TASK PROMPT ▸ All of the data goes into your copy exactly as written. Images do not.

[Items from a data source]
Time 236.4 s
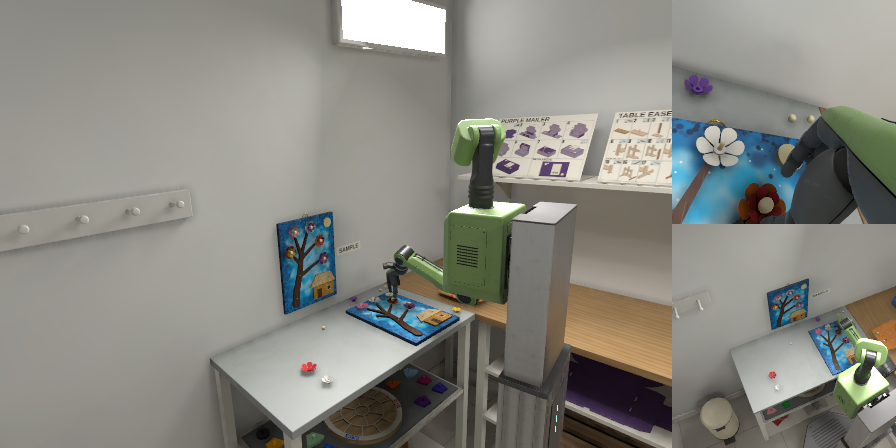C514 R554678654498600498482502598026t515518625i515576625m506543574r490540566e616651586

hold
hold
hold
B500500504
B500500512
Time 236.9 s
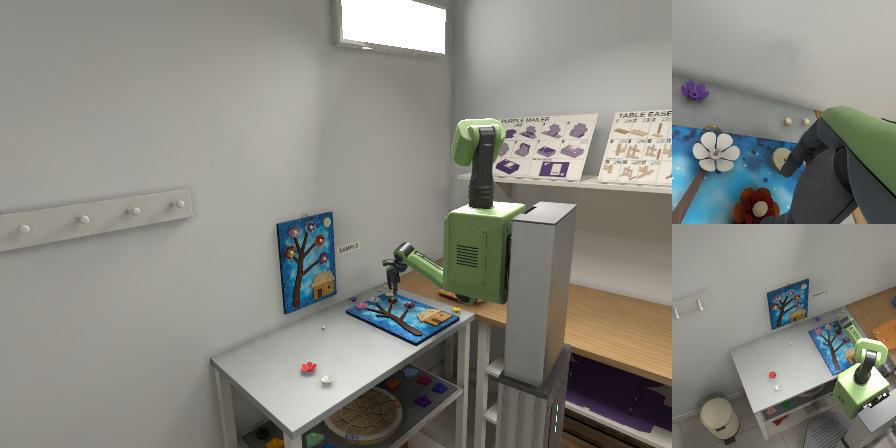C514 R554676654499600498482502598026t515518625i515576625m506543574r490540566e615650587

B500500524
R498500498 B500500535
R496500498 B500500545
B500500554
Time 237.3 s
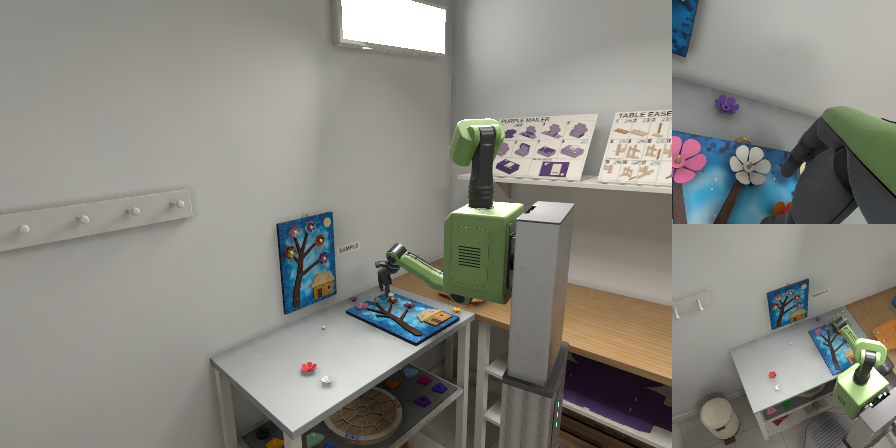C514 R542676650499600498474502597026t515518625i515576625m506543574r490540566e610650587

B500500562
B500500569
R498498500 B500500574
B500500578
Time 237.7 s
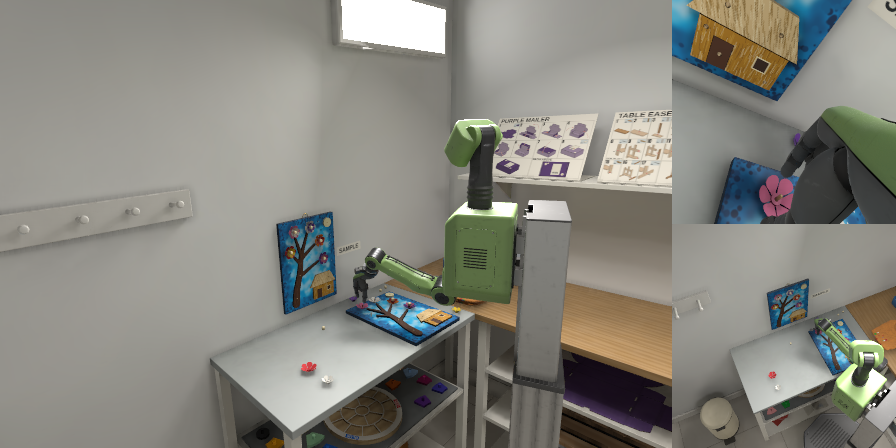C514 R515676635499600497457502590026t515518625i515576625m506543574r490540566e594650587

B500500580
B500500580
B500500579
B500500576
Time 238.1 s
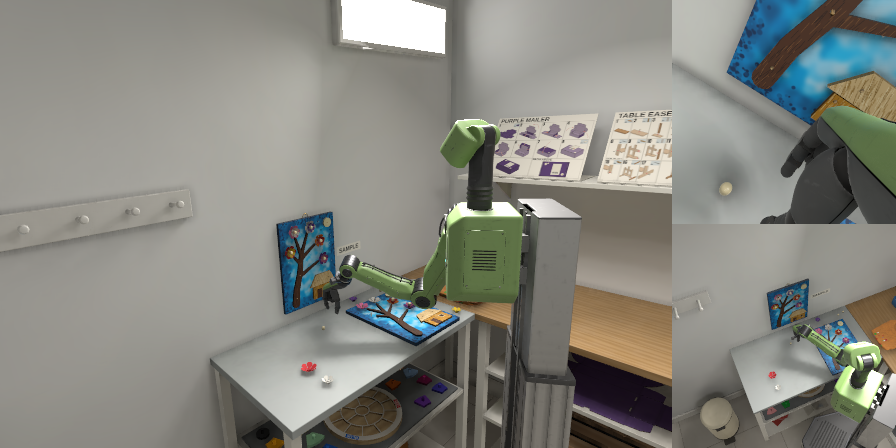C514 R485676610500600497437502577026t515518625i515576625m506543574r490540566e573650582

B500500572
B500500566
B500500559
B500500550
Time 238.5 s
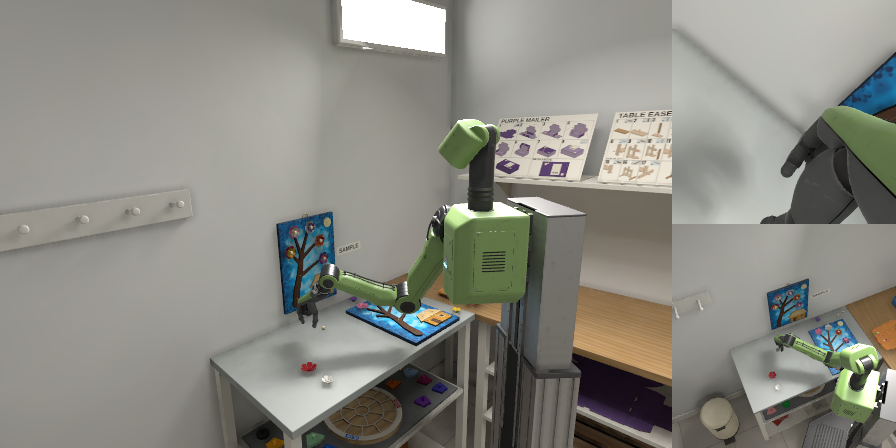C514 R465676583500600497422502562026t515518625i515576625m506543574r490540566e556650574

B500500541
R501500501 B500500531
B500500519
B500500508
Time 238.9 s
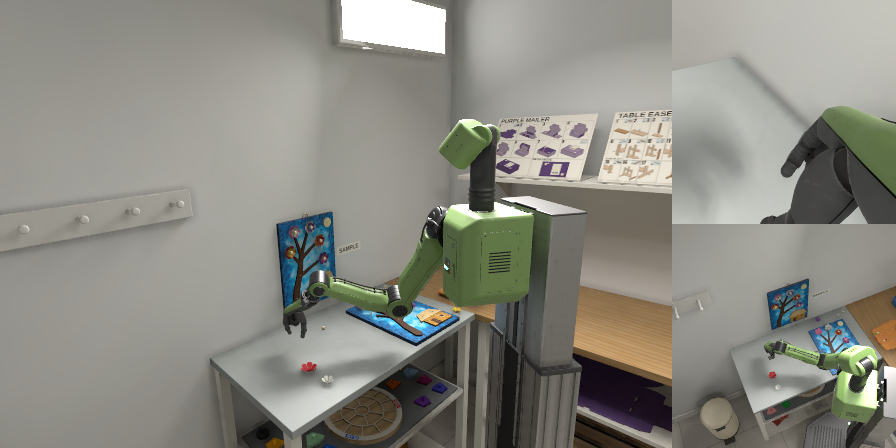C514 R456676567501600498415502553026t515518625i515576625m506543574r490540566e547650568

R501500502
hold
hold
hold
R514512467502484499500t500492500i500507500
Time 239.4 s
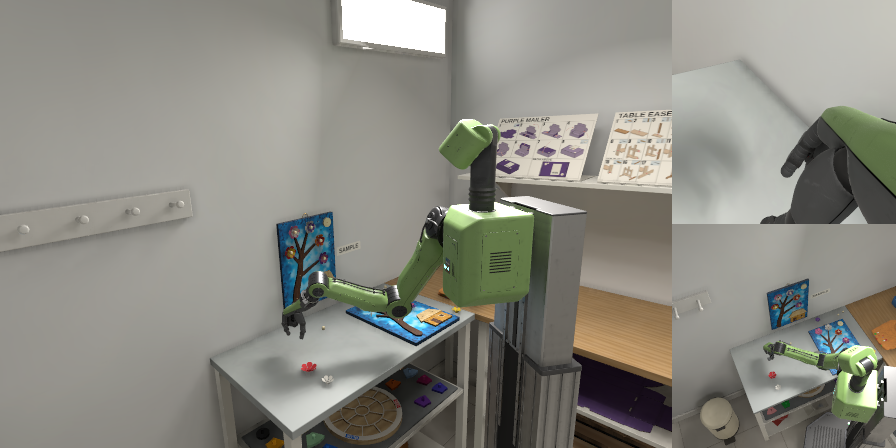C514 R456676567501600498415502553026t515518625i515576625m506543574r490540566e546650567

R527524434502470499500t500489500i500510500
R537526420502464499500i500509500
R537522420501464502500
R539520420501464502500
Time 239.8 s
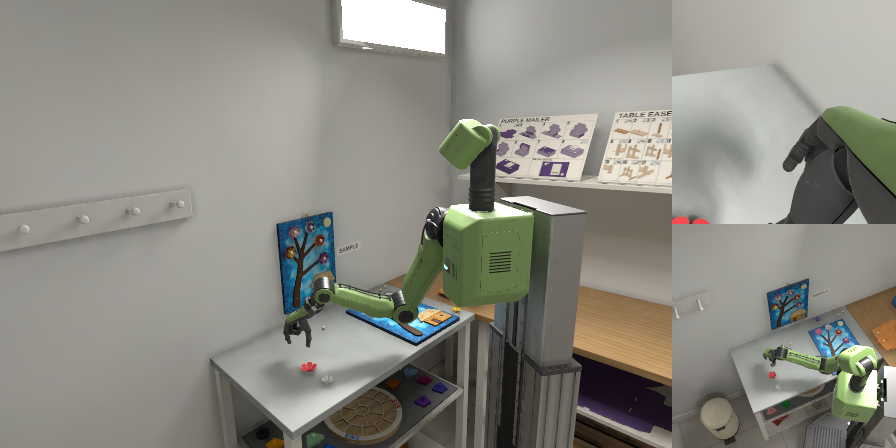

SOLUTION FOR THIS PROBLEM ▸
Time 236.4 s
C514 R554678654498600498482502598026t515518625i515576625m506543574r490540566e616651586

hold
hold
hold
B500500504
B500500512
Time 236.9 s
C514 R554676654499600498482502598026t515518625i515576625m506543574r490540566e615650587

B500500524
R498500498 B500500535
R496500498 B500500545
B500500554
Time 237.3 s
C514 R542676650499600498474502597026t515518625i515576625m506543574r490540566e610650587

B500500562
B500500569
R498498500 B500500574
B500500578
Time 237.7 s
C514 R515676635499600497457502590026t515518625i515576625m506543574r490540566e594650587

B500500580
B500500580
B500500579
B500500576
Time 238.1 s
C514 R485676610500600497437502577026t515518625i515576625m506543574r490540566e573650582

B500500572
B500500566
B500500559
B500500550
Time 238.5 s
C514 R465676583500600497422502562026t515518625i515576625m506543574r490540566e556650574

B500500541
R501500501 B500500531
B500500519
B500500508
Time 238.9 s
C514 R456676567501600498415502553026t515518625i515576625m506543574r490540566e547650568

R501500502
hold
hold
hold
R514512467502484499500t500492500i500507500
Time 239.4 s
C514 R456676567501600498415502553026t515518625i515576625m506543574r490540566e546650567

R527524434502470499500t500489500i500510500
R537526420502464499500i500509500
R537522420501464502500
R539520420501464502500
Time 239.8 s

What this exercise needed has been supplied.